There is no end of file character in a Unix file. The file system records the length of every file and simply reports an end of file state when end of file is reached.

Directories and Filenames

Files don't have names, they have I-numbers. I-numbers index an array of inodes stored in each file system. Inodes contain useful information about files:

A directory is a mapping from I-number to a filename. Directories are stored in ordinary byte-stream files, but they are marked as directories in the inode so that only the kernel can write to them (any process can read a directory).

Since directories are ordinary files, they have inodes and hence I-numbers. This means a directory can contain the I-number of another directory. This provides a graph-structured file system.

Since general cycles in the file system would make file system traversal difficult, the kernel disallows them. However, the kernel actually maintains two restricted types of cycles in each directory:

A link to the current directory
A link to the parent directory
The kernel assures that every directory contains two entries, one mapping the filename . to the directory's own I-number, and one mapping the filename .. to the directory's parent's I-number. This means that every directory can be reached by traversing other directories in the file system; in other words, the graph of the file system is connected.

There is a distinguished directory called the root directory; all other directories are descendants of this directory. The name of the root directory is /.
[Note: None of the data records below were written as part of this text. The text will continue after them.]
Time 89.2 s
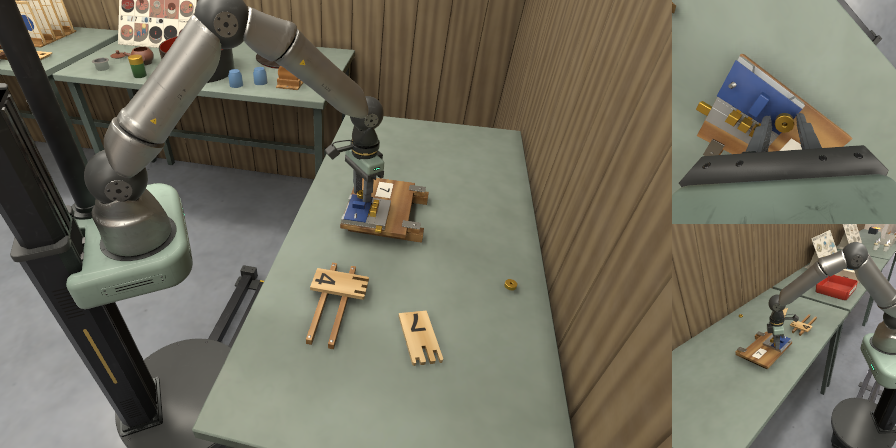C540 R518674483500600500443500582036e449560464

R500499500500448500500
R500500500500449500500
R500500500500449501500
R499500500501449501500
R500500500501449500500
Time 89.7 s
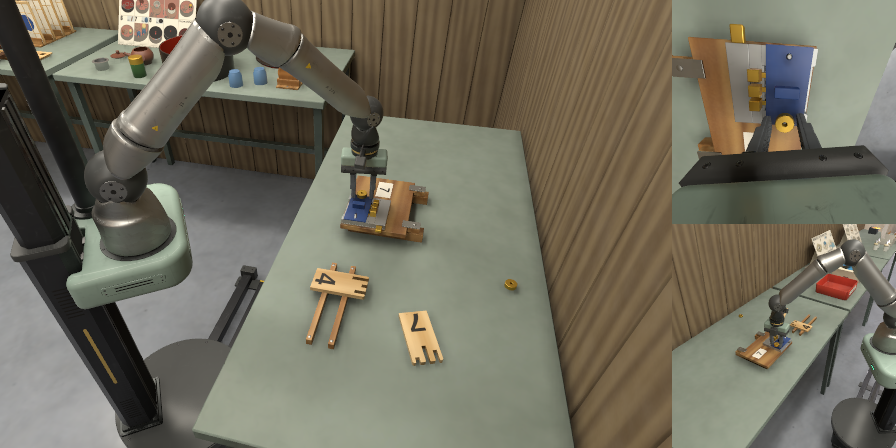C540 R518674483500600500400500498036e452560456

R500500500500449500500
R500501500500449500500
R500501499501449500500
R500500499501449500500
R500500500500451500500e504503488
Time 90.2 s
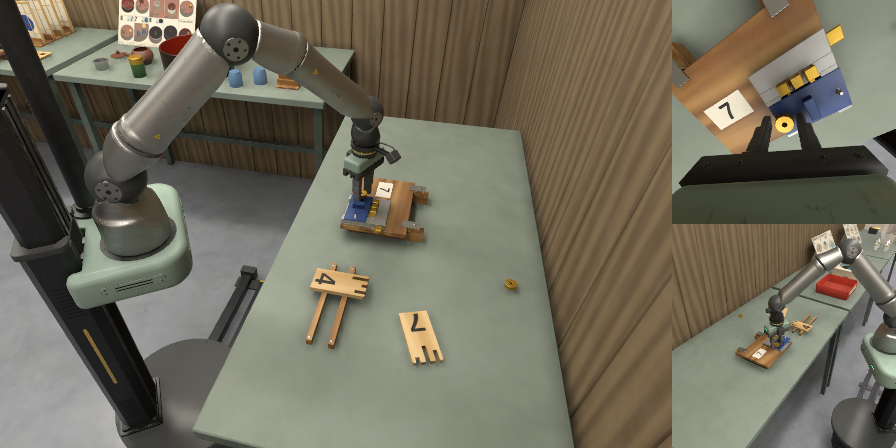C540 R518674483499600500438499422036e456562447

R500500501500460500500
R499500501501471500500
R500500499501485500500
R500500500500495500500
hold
Users usually identify files not by I-number, but rather by pathname. A pathname is conceptually a sequence of one or more directory names, always starting with the root directory, and ending (optionally) with the name of a non-directory. (If the pathname doesn't end with a non-directory, it names a directory rather than a plain file.) These directory names and the final optional file name are components of the pathname. The pathname specifies a path to the file of interest from the root, naming explicitly every directory that must be traversed to reach it.
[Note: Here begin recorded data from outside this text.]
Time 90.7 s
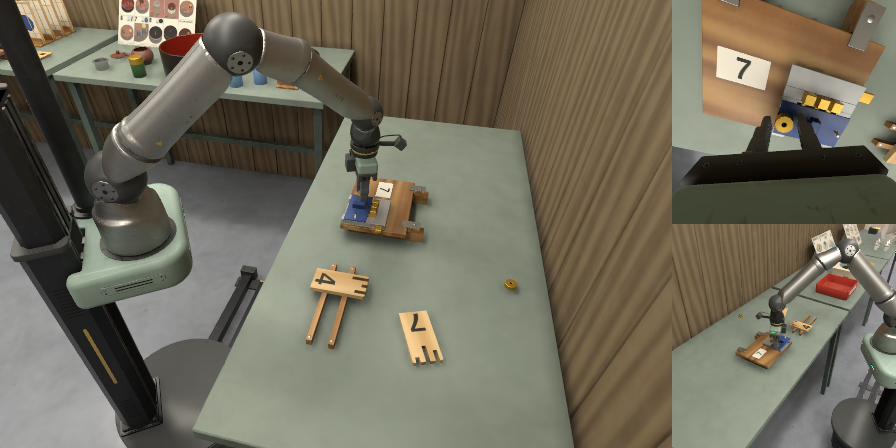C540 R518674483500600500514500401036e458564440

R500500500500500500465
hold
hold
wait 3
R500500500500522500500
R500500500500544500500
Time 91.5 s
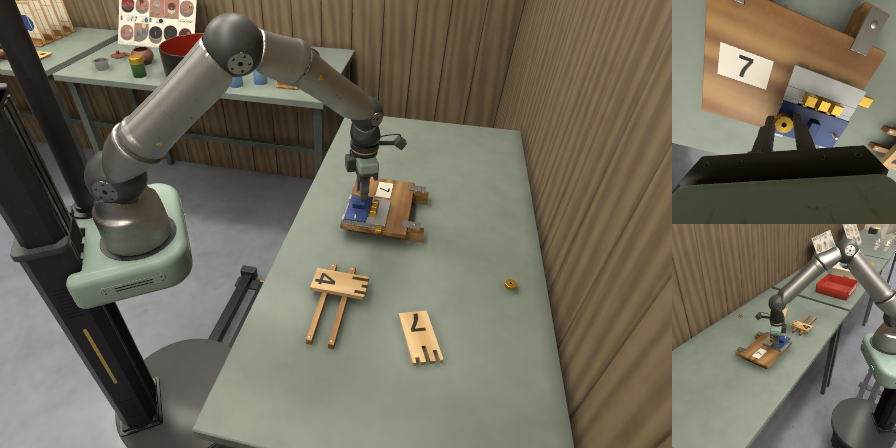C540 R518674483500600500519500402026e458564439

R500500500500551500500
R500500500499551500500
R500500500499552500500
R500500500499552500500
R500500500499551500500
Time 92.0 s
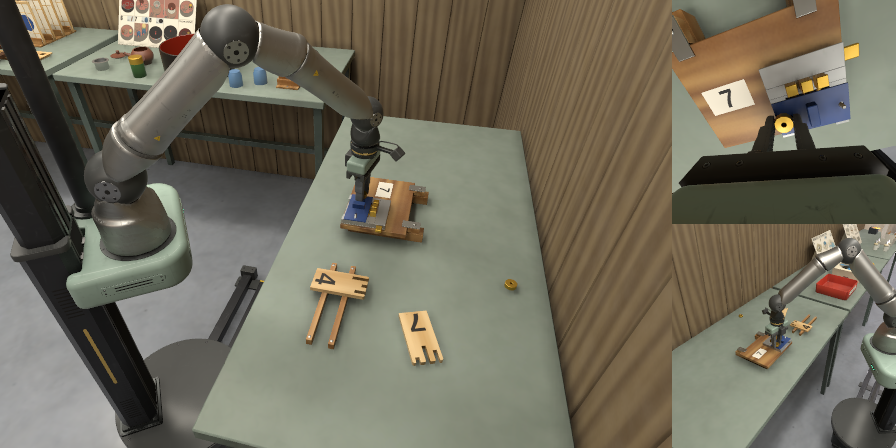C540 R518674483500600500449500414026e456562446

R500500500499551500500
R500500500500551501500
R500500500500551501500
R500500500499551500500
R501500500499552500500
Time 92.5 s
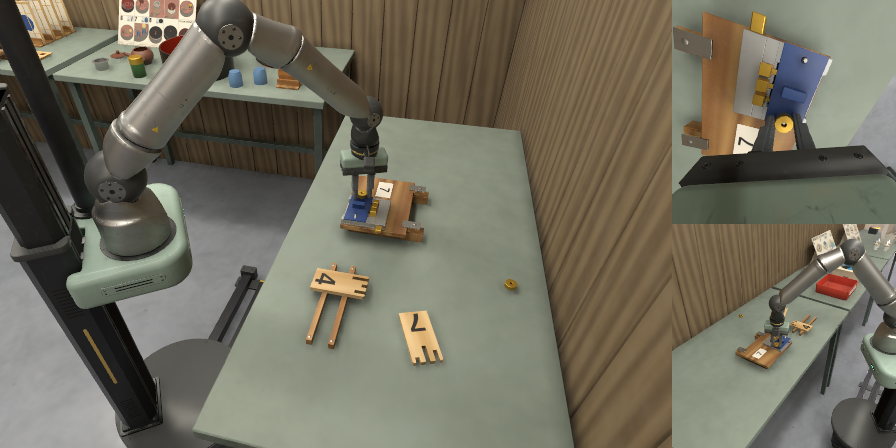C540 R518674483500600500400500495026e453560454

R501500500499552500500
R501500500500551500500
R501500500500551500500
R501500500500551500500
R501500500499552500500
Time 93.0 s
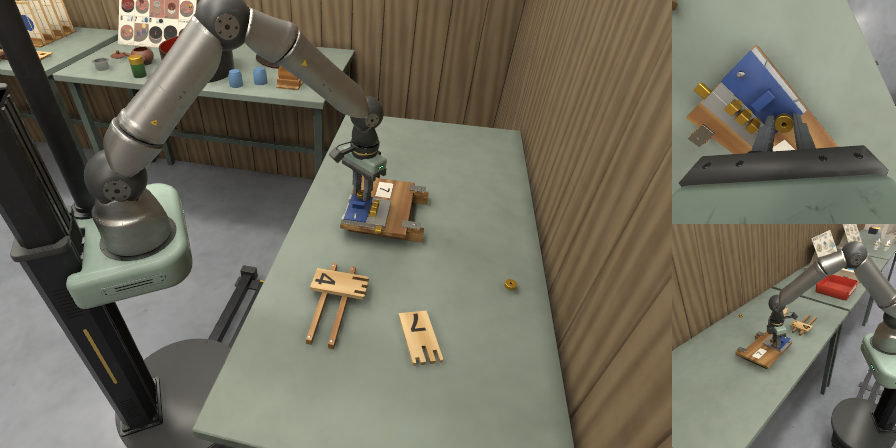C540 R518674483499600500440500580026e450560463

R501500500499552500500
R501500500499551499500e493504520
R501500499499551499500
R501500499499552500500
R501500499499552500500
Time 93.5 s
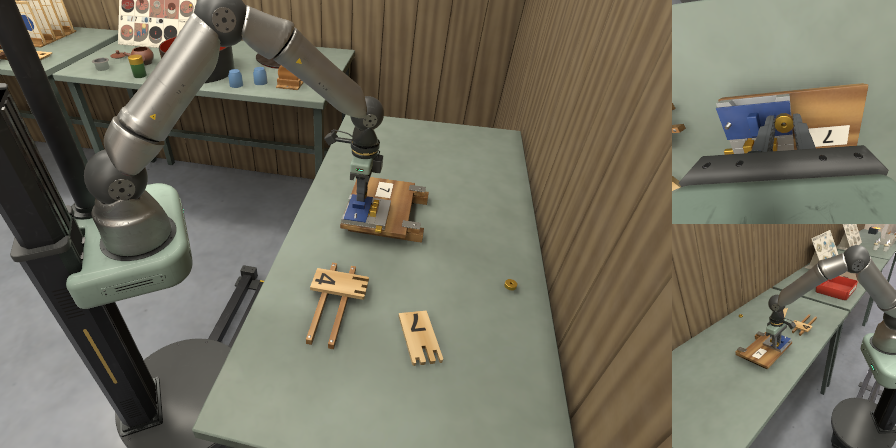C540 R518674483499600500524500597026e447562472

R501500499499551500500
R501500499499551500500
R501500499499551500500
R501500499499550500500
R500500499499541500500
Pathnames are spelled with slashes (/) separating the path components. Since the name of the root directory is /, a leading slash is taken to name the root directory, and all the other slashes are separtors.
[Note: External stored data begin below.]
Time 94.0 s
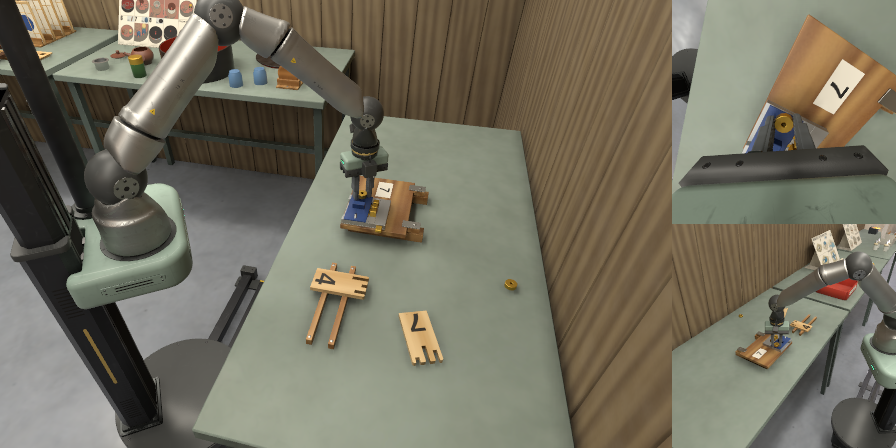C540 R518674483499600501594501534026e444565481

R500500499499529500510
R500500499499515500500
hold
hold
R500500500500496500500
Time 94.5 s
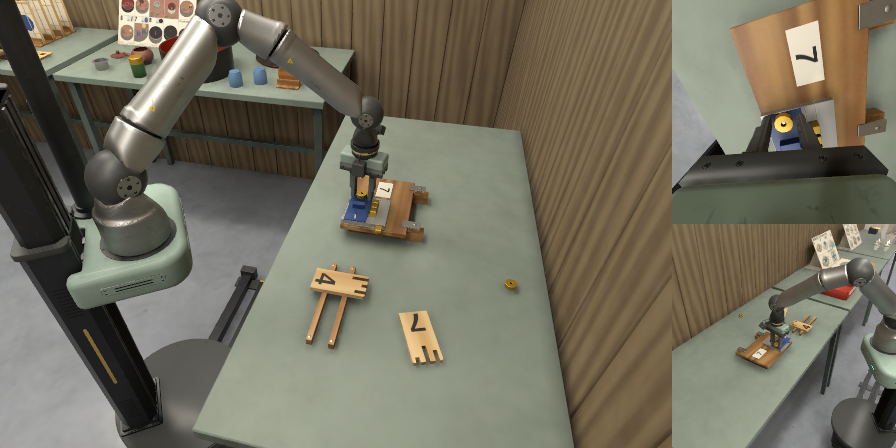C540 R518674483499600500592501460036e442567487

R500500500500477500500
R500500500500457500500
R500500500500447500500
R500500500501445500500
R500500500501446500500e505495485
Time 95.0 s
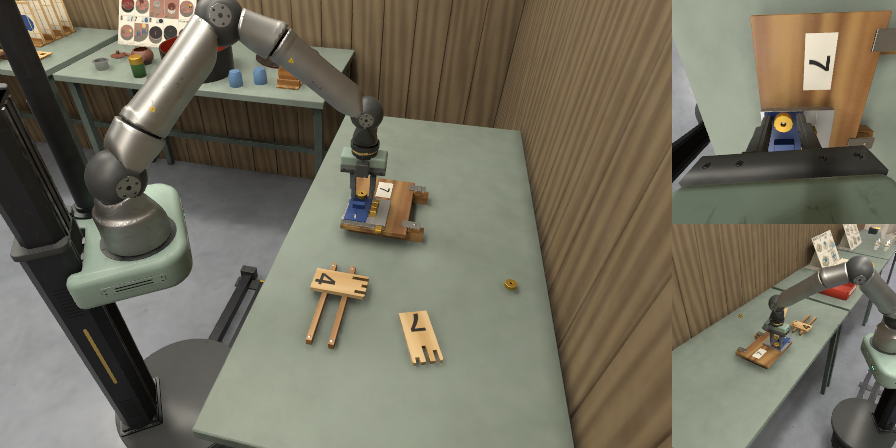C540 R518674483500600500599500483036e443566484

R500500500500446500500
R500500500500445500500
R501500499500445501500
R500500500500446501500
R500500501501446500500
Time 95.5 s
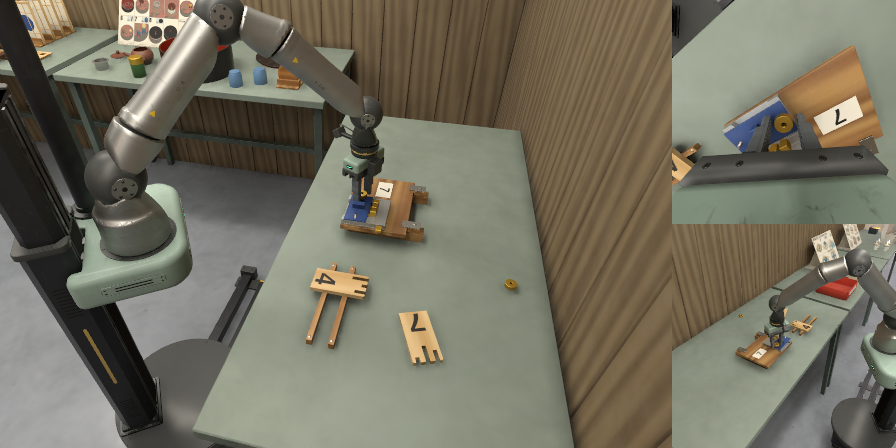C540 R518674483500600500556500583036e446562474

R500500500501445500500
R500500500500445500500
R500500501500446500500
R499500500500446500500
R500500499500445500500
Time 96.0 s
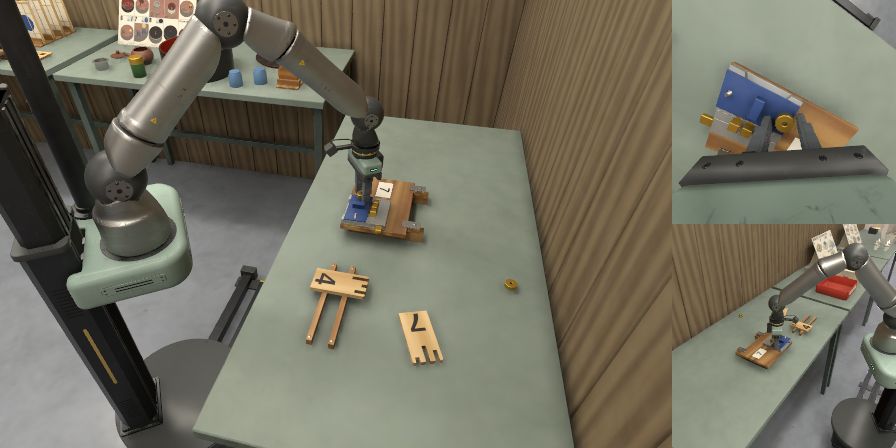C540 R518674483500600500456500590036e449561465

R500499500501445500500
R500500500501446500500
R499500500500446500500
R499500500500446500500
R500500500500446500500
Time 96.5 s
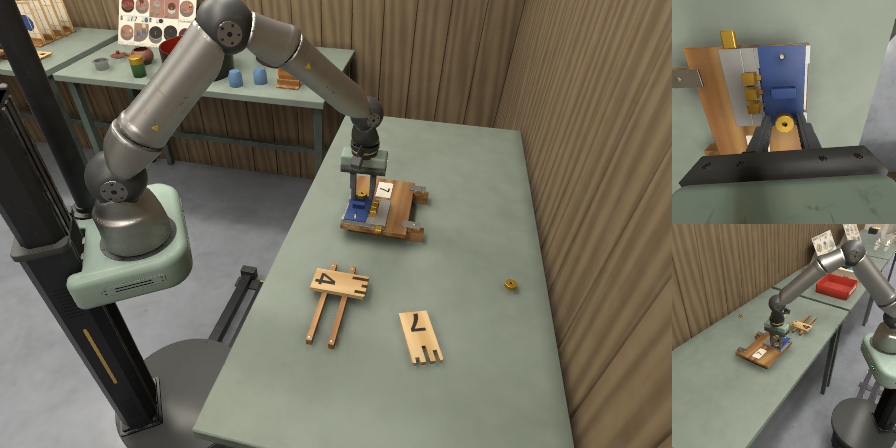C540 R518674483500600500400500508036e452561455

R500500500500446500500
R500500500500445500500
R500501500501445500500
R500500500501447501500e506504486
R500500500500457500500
To simplify the use of pathnames, there is an alternate form called relative pathnames (the form already described is called absolute pathnames). A relative pathname is any pathname which does not start with a slash. Since it doesn't start with a slash, it doesn't (necessarily) start at the root: how do we decide where it starts? Simple: a relative pathname starts at the current working directory.

Current Working Directory

Every process has a current working directory (CWD), which is used to resolve relative pathnames. The CWD of a process is inherited by it's child processes, but any process can change its CWD at will. The login program sets the CWD of the shell to the user's home directory. Other than this behavior, and the fact that a user's home directory is arranged to be owned by and writable by that user, there is nothing special about the home directory (though certain programs may assume that they can find certain files (typically configuration files) there).

Hard Links

If the presence of an I-number in a directory names that file, what's to prevent an I-number from appearing in that directory multiple times, or, from appearing in other directories? Nothing: Unix files can have many names. Each directory entry is called a link, and so a file can have many links.

Special File Descriptors

Every process already has three files open when it is created. Hence, it has three file descriptors in use. These open files are called standard input (stdin), standard output (stdout), and standard error (stderr). This allows a style of program which functions as a simple filter, reading bytes from standard input, processing them, and writing the result to standard output. Standard error is used to report errors, so that they aren't mixed up with the output.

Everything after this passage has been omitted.